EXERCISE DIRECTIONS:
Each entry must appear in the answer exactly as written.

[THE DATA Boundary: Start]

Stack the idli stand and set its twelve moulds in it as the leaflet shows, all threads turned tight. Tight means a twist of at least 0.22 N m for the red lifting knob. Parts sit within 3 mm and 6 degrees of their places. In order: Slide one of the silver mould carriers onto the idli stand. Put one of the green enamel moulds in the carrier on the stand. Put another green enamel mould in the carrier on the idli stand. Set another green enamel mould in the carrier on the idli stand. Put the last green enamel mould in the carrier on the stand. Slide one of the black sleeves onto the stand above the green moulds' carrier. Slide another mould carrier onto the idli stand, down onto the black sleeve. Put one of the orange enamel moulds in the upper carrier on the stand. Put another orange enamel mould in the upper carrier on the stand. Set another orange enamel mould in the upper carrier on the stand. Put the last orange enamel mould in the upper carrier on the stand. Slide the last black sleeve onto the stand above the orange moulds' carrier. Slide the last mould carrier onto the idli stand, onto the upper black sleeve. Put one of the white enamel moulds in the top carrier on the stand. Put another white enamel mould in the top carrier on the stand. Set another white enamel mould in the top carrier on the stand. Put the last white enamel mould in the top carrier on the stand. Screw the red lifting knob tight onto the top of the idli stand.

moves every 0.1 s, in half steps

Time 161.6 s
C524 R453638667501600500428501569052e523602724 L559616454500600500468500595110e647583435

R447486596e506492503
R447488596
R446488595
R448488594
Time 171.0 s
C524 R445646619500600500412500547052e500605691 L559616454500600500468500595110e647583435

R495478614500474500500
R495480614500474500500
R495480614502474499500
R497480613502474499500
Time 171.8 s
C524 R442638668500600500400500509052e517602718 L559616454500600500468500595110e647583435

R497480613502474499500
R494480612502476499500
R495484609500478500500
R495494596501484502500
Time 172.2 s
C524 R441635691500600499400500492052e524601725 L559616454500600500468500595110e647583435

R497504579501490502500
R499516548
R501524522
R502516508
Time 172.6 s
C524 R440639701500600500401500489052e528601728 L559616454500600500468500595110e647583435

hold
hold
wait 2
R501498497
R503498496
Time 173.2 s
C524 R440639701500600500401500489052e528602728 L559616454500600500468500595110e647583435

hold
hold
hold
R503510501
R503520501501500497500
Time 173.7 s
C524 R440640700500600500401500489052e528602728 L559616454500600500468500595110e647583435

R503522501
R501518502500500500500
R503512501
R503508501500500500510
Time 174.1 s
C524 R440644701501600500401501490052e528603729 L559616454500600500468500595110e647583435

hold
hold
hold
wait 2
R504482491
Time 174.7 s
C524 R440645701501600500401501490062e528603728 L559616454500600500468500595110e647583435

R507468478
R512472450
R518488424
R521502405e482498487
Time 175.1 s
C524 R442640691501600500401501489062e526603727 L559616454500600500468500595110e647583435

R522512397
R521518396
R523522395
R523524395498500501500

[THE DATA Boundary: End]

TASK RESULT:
Stack the idli stand and set its twelve moulds in it as the leaflet shows, all threads turned tight. Tight means a twist of at least 0.22 N m for the red lifting knob. Parts sit within 3 mm and 6 degrees of their places. In order: Slide one of the silver mould carriers onto the idli stand. Put one of the green enamel moulds in the carrier on the stand. Put another green enamel mould in the carrier on the idli stand. Set another green enamel mould in the carrier on the idli stand. Put the last green enamel mould in the carrier on the stand. Slide one of the black sleeves onto the stand above the green moulds' carrier. Slide another mould carrier onto the idli stand, down onto the black sleeve. Put one of the orange enamel moulds in the upper carrier on the stand. Put another orange enamel mould in the upper carrier on the stand. Set another orange enamel mould in the upper carrier on the stand. Put the last orange enamel mould in the upper carrier on the stand. Slide the last black sleeve onto the stand above the orange moulds' carrier. Slide the last mould carrier onto the idli stand, onto the upper black sleeve. Put one of the white enamel moulds in the top carrier on the stand. Put another white enamel mould in the top carrier on the stand. Set another white enamel mould in the top carrier on the stand. Put the last white enamel mould in the top carrier on the stand. Screw the red lifting knob tight onto the top of the idli stand.

moves every 0.1 s, in half steps

Time 161.6 s
C524 R453638667501600500428501569052e523602724 L559616454500600500468500595110e647583435

R447486596e506492503
R447488596
R446488595
R448488594
Time 171.0 s
C524 R445646619500600500412500547052e500605691 L559616454500600500468500595110e647583435

R495478614500474500500
R495480614500474500500
R495480614502474499500
R497480613502474499500
Time 171.8 s
C524 R442638668500600500400500509052e517602718 L559616454500600500468500595110e647583435

R497480613502474499500
R494480612502476499500
R495484609500478500500
R495494596501484502500
Time 172.2 s
C524 R441635691500600499400500492052e524601725 L559616454500600500468500595110e647583435

R497504579501490502500
R499516548
R501524522
R502516508
Time 172.6 s
C524 R440639701500600500401500489052e528601728 L559616454500600500468500595110e647583435

hold
hold
wait 2
R501498497
R503498496
Time 173.2 s
C524 R440639701500600500401500489052e528602728 L559616454500600500468500595110e647583435

hold
hold
hold
R503510501
R503520501501500497500
Time 173.7 s
C524 R440640700500600500401500489052e528602728 L559616454500600500468500595110e647583435

R503522501
R501518502500500500500
R503512501
R503508501500500500510
Time 174.1 s
C524 R440644701501600500401501490052e528603729 L559616454500600500468500595110e647583435

hold
hold
hold
wait 2
R504482491
Time 174.7 s
C524 R440645701501600500401501490062e528603728 L559616454500600500468500595110e647583435

R507468478
R512472450
R518488424
R521502405e482498487
Time 175.1 s
C524 R442640691501600500401501489062e526603727 L559616454500600500468500595110e647583435

R522512397
R521518396
R523522395
R523524395498500501500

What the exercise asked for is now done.